How to Accrue in Categories

Recently, I’ve spoken to a number of people who don’t incorporate accruing in categories as part of their spending plan. The first requirement of membership in DA is a desire to stop debting. There are no rules about accumulating or working your spending plan in any particular manner.

Why Accrue?

I do it to ensure clarity. When I create my monthly spending plan, I allocate every dollar available to a category. I don’t just pull money from a pile in my bank account when I need it.

In fact, and this is crucial for me, I no longer live by my bank account, which has lied to me too often. I live by my spending plan. My spending plan is reconciled to the penny with my bank account, but my spending plan tells me how much I have in each category. I can tell you that I have 100% clarity about my money by working the spending plan in this manner.

So how do I do this? If I pay a bill annually, I divide it by 12 and put the monthly amount into the associated category. That way, when I need to pay the bill, I am assured that the money is available.

If I want to buy something discretionary and don’t have enough money, I put in a set amount each month until I can buy it. This is what I did to get a passport. I put in $10 a month for over a year.

For me, it is vital that I plan my monthly numbers at the beginning of the month, before spending, just as I plan my daily numbers.

If I don’t plan my monthly spending and don’t accrue, I am just keeping numbers, not living by my spending plan. That leaves me in vagueness and in danger of debting.

Just writing down what I spend isn’t enough.

What I have heard is that people don’t know how to include an accrual piece in their spending plan software. I’m going to show you how this works in YNAB and in Excel.

Accumulating in YNAB

In YNAB, when you allocate money to a category each month, the amount you don’t use in one month is automatically added to the next month’s balance.

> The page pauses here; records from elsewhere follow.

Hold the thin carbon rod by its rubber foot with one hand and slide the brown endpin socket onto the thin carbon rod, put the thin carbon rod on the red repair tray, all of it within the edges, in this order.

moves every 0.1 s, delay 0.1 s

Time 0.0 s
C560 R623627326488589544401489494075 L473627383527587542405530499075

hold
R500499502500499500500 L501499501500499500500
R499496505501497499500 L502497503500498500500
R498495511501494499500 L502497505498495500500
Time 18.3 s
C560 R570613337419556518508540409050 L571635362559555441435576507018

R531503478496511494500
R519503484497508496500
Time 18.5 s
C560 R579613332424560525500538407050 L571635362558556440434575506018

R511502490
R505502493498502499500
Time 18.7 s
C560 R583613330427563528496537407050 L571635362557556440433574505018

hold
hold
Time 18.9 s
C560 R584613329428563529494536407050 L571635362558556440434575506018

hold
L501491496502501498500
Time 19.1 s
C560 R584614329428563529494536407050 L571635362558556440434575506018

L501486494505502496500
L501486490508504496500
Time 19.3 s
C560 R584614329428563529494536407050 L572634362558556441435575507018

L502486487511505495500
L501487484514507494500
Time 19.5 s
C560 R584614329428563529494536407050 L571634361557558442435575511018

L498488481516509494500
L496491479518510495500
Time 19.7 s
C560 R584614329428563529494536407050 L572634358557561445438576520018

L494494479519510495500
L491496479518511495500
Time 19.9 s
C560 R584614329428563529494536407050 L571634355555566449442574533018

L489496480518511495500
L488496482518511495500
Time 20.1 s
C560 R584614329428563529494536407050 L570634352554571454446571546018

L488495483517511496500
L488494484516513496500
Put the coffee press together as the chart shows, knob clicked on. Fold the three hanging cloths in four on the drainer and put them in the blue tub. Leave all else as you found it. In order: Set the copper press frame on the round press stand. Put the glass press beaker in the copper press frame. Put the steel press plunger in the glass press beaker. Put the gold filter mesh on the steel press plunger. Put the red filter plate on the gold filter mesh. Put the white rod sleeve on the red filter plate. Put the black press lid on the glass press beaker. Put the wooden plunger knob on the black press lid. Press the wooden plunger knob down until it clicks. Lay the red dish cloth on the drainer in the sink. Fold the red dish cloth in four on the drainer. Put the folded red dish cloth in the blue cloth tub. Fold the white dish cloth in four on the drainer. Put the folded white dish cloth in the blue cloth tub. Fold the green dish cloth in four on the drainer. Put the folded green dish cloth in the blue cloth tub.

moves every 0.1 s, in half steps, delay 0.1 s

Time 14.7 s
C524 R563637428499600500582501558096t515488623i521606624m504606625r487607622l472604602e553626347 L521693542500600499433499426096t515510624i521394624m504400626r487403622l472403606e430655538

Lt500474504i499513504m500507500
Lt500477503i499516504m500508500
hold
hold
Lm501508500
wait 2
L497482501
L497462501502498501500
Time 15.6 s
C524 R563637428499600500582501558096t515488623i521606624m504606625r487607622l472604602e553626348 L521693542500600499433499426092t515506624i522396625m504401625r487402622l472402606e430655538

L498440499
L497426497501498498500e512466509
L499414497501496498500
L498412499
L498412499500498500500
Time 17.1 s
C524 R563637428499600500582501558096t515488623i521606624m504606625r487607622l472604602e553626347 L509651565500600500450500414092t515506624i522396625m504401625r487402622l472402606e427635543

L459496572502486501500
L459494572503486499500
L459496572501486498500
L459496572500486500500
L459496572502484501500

Here is an example:


(Please note that I cropped the image so it isn’t isn’t exactly as it shows in the actual program, but is appropriate for purpose of example.)

  • In the image, notice how there is a Budgeted (Planned in DA lingo) amount for each category.
  • The Outflows show how much has been spent in each category in the current month.
  • Balance is the accrued amount, meaning what is leftover from the current month, along with any money leftover from previous months.

For instance, in the Household Bills Overage category, I only put in $1/month. This category is in case any of my utility bills are higher than anticipated. You can see that the Balance (accumulated) money in this category is now $12.06. So I have built up a reserve by putting in just $1/month.

Notice that Stamps has $2.25 planned, but I spent $4.50. That is because I had some accumulated money in there. Now, the Balance is zero.

Just think about how great this is as the way to not only save for bills, but for something you want.

For those who use Excel, but do not have categories accumulating, you can download a spreadsheet template that contains this feature. (There is a business version in the sidebar of this blog for downloading.)

Adding an Accumulated Column to Your Excel Spreadsheet

The formula for the Accumulated category is — Previous month’s accumulated + current month’s difference between planned and actual spending.

Here is an example:

In this example:

We are in the month of February.
Cell A33: Category is Food.
Cell B33: Planned spending is $600.
Cell C33-F33 is the actual spending
Cell G33 is the total of how much was actually spent in February.
Cell H33 is the difference between the Planned and Actual spending.

Now, in Cell I33, we have the formula for the accrued money. Note that you can see the formula on the top line of the screenshot in the “fx” field. The formula is the Amount Accrued for January (Jan!I33) plus the “Amt Left Current Month,” which is $50. So there was $200 leftover in January for food.

I suggest you keep a whole year of spending plan in one workbook with each month being its own worksheet. Note that in January of each year, you will have to manually type in the December number for January’s accumulated number formula.